Farallones Community Coffee Wet Mill

ENG

TYPOLOGY: Industrial
PHOTOGRAPHY CREDITS: Agenda
YEAR: 2014-2016
LOCATION: Ciudad Bolivar, Colombia
CLIENT: Colcafe – Cooperativa de Cafeteros de Andes

Social and environmental factors defined the Farallones project from our earliest discussions with the client. The objective was to ensure that the small coffee producer did not lose its crop due to a lack of resources to maintain its coffee processing facility; Farallones also needed to secure a better price for its product, preventing the contamination of more than 25,0003 The project benefits 750 families in the area of Ciudad Bolívar, Antioquia. This coffee-rich part of the country is eminently rural and currently being transformed into accessible countryside.

The rectangular floor plan measures 28 by 58 meters, with an eaved roof cantilevered 3 meters to provide shade to the coffee pickers while they queue up to deliver their harvest.

Given the local weather conditions, the curtain-wall façade is not designed to be transparent or to artificially regulate the interior temperature. On the contrary, it allows cross-ventilation and provides visual protection by using terracotta-colored GRC concrete panels attached to a structural iron frame.

These panels are arranged into three layers. The lower layer has bas-relief patterns extracted from the typical iconographies of the region, derived from Owen Jones’s patterns. This approach creates a link between pre-existing elements not far removed from local references.

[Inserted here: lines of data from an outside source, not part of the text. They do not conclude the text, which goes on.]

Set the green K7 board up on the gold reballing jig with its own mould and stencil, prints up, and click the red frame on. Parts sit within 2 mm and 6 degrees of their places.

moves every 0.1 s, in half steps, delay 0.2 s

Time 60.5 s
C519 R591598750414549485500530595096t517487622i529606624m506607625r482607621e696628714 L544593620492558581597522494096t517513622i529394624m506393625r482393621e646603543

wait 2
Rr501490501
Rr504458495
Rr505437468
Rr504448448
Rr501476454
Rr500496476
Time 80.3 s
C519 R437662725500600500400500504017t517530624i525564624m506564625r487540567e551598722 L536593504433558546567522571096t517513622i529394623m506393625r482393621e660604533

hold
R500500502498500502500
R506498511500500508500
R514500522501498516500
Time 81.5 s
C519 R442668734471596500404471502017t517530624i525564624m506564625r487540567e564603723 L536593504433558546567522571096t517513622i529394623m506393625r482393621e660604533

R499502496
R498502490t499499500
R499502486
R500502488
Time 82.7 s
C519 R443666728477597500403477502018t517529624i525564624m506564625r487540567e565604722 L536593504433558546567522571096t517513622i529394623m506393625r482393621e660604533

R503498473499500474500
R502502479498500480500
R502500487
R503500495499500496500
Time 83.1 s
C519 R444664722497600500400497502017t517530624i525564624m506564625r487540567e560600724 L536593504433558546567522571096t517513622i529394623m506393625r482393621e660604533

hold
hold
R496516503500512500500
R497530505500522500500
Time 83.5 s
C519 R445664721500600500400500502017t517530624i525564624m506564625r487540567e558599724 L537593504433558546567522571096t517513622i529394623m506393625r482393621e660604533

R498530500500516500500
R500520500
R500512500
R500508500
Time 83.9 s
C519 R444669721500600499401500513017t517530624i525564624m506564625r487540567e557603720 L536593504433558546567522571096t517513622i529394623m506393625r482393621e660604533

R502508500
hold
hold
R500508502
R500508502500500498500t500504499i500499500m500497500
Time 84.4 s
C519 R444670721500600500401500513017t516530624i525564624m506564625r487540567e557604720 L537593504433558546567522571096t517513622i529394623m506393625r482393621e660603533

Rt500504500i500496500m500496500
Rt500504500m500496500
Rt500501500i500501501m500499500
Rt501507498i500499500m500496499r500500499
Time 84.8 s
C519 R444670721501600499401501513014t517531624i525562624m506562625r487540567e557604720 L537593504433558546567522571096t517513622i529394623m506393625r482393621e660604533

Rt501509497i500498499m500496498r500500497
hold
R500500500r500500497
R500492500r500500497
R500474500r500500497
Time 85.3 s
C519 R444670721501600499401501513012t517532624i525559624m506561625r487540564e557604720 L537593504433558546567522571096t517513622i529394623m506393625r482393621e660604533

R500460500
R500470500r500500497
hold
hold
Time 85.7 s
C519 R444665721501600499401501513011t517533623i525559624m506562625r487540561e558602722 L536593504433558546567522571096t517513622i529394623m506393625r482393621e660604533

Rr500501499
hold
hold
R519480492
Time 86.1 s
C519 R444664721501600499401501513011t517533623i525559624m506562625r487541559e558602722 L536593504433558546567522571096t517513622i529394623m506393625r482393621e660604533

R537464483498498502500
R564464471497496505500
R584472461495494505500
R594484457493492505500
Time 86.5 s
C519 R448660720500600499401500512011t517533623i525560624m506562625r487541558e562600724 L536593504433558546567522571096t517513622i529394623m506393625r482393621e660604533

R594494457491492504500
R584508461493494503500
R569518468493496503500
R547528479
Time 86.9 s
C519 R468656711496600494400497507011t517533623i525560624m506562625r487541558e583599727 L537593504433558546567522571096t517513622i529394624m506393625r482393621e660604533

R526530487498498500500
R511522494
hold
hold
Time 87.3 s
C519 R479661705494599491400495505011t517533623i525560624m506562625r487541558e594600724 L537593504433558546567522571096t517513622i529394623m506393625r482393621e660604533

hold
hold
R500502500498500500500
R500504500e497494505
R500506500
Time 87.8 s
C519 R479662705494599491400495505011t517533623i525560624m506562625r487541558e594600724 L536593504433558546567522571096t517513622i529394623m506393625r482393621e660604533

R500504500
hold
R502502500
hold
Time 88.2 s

In the intermediate layer, a series of panels with pyramidal sections were poured on burlap-fiber textiles, the same material used in the sacks used for transporting coffee. This allows cool air to enter, essential for the escape of the vapor produced when the water leaves the beans as they dry.

Finally, on the upper layer, a series of panels with rhomboid-shaped perforations helps the vapors to escape and natural light to enter.

The processing plant evokes the typical constructions of the region where the structure defines the volume and, based on the articulation of the eave and the structure, it establishes the relationship with the mass of the roof.